Recognizing Courage in Your Daily Expat Life
Courage is the extolled virtue of the month at my church. It is ever present in the liturgy and the homilies as we approach Lent. As a result, I have been thinking quite a bit about courage and how it manifests in my life.
What Courage Looks Like
Brene Brown writes about courage. She wrote, “Courage is a heart word. The root of the word courage is cor- the Latin word for heart.” Living a cross-cultural life regularly demands courage. It is not always a flashy, in-your-face type of courage. Not all courage requires heroic feats. Our cross-cultural lives mostly require a quiet, insistent, and persistent brand of courage. It is this type of courage that enables us to persevere and keep moving forward in our cross-cultural lives.
You manifest courage when you wake up to no electricity, once again, and get the house off and running. Learning to navigate the local markets and barter in a foreign language is another act of courage. Fierce courage is displayed by simply walking in your neighborhood and speaking with your neighbors in a language not your own—realizing that you are probably making mistakes and the potential for being misunderstood is exponentially high. The bureaucracy and officialdom of many countries is daunting. Filing the correct papers and obtaining driver's licenses and proper visas makes us dig deep and muster up our moxie and our courage.
I haven’t even begun to mention the encounters with many exotic critters inside and outside our homes that call on our courage daily. Geckos have fallen on my head and once a tokay lizard attacked my daughter (yes, I said attacked). There have been numerous snakes in my house, as well as tarantulas and other ginormous spiders. All of which required courage.

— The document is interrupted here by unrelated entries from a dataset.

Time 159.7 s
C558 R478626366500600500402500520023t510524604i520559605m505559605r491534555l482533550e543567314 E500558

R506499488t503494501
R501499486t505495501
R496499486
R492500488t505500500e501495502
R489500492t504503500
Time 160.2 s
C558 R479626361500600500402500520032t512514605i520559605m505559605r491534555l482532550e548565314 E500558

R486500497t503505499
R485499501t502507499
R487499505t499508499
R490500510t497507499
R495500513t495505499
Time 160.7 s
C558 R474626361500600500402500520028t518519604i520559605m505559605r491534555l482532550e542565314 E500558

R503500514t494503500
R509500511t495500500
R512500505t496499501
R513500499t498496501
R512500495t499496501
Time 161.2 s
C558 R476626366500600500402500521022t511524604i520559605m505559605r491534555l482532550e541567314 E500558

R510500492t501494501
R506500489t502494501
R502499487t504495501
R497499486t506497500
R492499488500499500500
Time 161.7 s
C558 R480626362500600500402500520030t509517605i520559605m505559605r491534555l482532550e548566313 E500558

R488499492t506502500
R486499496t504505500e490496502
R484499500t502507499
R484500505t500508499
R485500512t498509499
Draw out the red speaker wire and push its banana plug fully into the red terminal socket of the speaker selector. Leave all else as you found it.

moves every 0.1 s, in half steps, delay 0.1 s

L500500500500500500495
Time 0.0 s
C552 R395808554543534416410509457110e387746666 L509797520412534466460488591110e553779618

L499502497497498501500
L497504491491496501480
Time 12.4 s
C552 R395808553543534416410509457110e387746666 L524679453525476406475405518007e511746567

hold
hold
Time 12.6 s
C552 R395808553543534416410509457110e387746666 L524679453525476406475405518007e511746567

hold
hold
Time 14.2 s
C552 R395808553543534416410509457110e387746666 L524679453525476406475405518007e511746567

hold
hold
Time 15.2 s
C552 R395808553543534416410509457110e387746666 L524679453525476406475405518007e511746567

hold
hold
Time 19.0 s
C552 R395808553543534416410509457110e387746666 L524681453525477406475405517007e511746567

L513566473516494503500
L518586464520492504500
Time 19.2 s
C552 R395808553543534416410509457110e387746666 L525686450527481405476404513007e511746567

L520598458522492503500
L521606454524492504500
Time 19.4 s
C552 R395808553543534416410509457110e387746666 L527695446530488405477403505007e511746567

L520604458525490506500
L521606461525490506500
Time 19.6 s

Sometimes we need courage to eat the beautiful varieties of food available in our host countries. My very first day overseas is as vivid as if it happened yesterday. I was five months pregnant and had just arrived in Puerto Lempira, Honduras. My Spanish was not strong and my Miskito (the local Indian language) was nonexistent. I was sitting in the local pastora’s house and there was a large turtle lying on the floor on its back. I instinctively knew it was to be lunch. Every fiber in my being wanted to set the turtle free, but I knew that it would be a disastrous first act in my new host country. Freeing the turtle would have deeply damaged any future ministry I could hope to have in that community. I would have also harmed my fledgling relationship with the pastora.That first day, in all of my pregnant glory, required all the courage that I could summon from the depths of my being. I was so out of my comfort zone in every way. I needed both the in-your-face, brandish-your-sword type courage, as well as the quiet courage that resides deep in your bones. Moving to La Mosquitia five months pregnant required a certain type of pluck and audacity founded upon great faith. Sitting in the the pastora’s house unable to communicate well, eyeing the poor turtle powerlessness to escape, and resigning myself to the fact that my first meal in my new home in my new life in my new country would be turtle soup all required quiet courage.
So many astonishing acts of courage fill our daily lives overseas that we probably take them for granted. What does courage look like where you live? What do you wrestle with? I encourage you to reflect on your current life situation and see, perhaps for the first time, the daily doses of courage that fill your day.There is a proverb that says “Fear and courage are brothers.” Courage is not the absence of fear. It is pressing on in the face of your fear. Deuteronomy 31:6 is often quoted and for good reason. “Be strong and courageous. Do not be afraid or terrified because of them, for the LORD your God goes with you; he will never leave you nor forsake you.” So, across the globe, as you live your cross-cultural lives, “Be strong and courageous.”Our lives are filled with tiny and enormous acts of courage, which speaks and points to an even greater faith in the One who is with you across the globe.How have you been showing courage lately? What does courage look like in your context?